(RxWiki News) Vaccines protect people from diseases. Pregnant women who get vaccinated can pass on that protection to their developing babies. And it seems some of that protection may last even after birth.
A recent study found that babies get a bit of extra protection from their mothers if the mothers get a flu shot during pregnancy.
Babies get routine vaccines to protect them against pneumonia-related illnesses, which can develop if they catch the flu. But they're too young to get flu vaccines.
This study showed that having both the vaccine for the pneumonia-related illnesses and the prenatal protection from their mother's flu shot together offered babies better protection against ear infections and respiratory infections.
The vaccine for pneumonia-related illnesses did protect children on its own, but the overall protection was increased when mom had been vaccinated while pregnant for the flu too.
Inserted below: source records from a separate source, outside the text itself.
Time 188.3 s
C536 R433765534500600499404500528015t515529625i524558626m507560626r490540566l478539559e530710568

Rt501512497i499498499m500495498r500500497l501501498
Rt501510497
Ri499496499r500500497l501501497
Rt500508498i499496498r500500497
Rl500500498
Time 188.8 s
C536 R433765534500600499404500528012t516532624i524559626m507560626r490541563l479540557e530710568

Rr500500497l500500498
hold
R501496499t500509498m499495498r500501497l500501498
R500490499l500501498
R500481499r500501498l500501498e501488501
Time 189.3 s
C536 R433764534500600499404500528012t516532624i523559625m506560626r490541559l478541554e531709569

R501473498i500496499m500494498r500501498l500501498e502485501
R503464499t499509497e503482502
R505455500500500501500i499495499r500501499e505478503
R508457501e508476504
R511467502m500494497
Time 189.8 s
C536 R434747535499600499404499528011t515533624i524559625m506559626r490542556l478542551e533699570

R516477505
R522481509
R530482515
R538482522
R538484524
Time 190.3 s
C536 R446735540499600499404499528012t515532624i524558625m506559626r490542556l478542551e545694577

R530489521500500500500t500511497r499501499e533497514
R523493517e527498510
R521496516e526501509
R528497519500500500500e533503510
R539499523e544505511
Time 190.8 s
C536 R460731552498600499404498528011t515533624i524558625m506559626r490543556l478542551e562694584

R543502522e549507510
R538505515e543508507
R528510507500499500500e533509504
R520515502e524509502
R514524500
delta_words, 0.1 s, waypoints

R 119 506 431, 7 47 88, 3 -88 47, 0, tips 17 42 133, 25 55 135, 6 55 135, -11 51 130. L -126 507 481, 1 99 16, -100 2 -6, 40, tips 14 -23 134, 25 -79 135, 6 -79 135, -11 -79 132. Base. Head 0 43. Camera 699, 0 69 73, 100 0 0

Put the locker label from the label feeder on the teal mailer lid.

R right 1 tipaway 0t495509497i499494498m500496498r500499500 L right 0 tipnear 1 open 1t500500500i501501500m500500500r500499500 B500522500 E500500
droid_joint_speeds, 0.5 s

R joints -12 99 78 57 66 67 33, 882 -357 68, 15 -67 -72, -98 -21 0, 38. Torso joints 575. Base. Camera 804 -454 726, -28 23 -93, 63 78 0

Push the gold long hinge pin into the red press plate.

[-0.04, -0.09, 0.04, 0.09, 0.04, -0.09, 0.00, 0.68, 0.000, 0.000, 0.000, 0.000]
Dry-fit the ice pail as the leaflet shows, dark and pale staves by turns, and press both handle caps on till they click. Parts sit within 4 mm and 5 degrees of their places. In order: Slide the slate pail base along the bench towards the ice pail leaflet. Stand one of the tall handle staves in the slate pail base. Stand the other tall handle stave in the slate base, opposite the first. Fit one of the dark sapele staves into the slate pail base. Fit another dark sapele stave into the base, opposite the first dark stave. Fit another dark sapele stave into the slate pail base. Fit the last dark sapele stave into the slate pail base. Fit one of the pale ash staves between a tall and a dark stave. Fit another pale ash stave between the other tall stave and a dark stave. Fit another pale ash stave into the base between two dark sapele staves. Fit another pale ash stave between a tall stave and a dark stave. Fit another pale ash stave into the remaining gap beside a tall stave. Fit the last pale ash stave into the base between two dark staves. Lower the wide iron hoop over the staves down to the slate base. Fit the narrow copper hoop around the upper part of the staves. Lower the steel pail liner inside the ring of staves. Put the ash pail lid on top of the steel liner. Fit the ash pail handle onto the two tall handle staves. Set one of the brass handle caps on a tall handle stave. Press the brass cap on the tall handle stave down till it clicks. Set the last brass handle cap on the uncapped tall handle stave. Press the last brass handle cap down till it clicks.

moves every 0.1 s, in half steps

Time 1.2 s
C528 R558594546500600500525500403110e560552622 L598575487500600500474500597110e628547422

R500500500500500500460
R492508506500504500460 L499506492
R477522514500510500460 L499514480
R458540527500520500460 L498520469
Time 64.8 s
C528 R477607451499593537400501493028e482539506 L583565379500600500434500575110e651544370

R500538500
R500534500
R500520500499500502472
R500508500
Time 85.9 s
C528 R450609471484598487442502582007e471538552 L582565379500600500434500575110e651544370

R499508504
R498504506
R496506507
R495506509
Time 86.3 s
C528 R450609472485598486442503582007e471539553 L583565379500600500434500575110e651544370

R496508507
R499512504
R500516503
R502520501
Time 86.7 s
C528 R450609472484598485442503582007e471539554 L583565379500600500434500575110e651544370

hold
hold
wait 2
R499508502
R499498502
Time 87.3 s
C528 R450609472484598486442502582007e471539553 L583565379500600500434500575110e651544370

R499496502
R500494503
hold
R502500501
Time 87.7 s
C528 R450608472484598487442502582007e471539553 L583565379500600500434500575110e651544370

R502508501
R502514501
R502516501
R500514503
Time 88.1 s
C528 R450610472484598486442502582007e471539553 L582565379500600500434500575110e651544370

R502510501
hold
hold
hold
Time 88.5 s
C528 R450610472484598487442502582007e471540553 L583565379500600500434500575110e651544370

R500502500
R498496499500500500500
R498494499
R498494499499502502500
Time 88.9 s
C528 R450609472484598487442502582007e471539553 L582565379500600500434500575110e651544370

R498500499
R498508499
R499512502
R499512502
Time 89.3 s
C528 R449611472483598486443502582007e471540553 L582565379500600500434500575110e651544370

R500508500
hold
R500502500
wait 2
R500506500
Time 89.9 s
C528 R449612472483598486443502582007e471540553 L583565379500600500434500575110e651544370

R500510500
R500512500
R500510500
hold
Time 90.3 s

"Ask your OB/GYN about vaccines you may need."
This study, led by Katharina van Santen, MSPH, of the Rollins School of Public Health at Emory University in Atlanta, looked at the effectiveness of the pneumococcal vaccine for babies and of a pregnant woman's flu vaccine for her baby after birth.
People who get the flu are also at risk for getting secondary pneumonia infections. However, children under 6 months old cannot get the flu vaccine.
Meanwhile, the pneumococcal vaccine (PCV) protects against pneumococcal infections like pneumonia, but babies are not fully protected against these infections until they get their third PCV dose at 6 months old.
Therefore, one option for protecting children younger than 6 months against the flu and secondary infections is for their mothers to be vaccinated against the flu while pregnant.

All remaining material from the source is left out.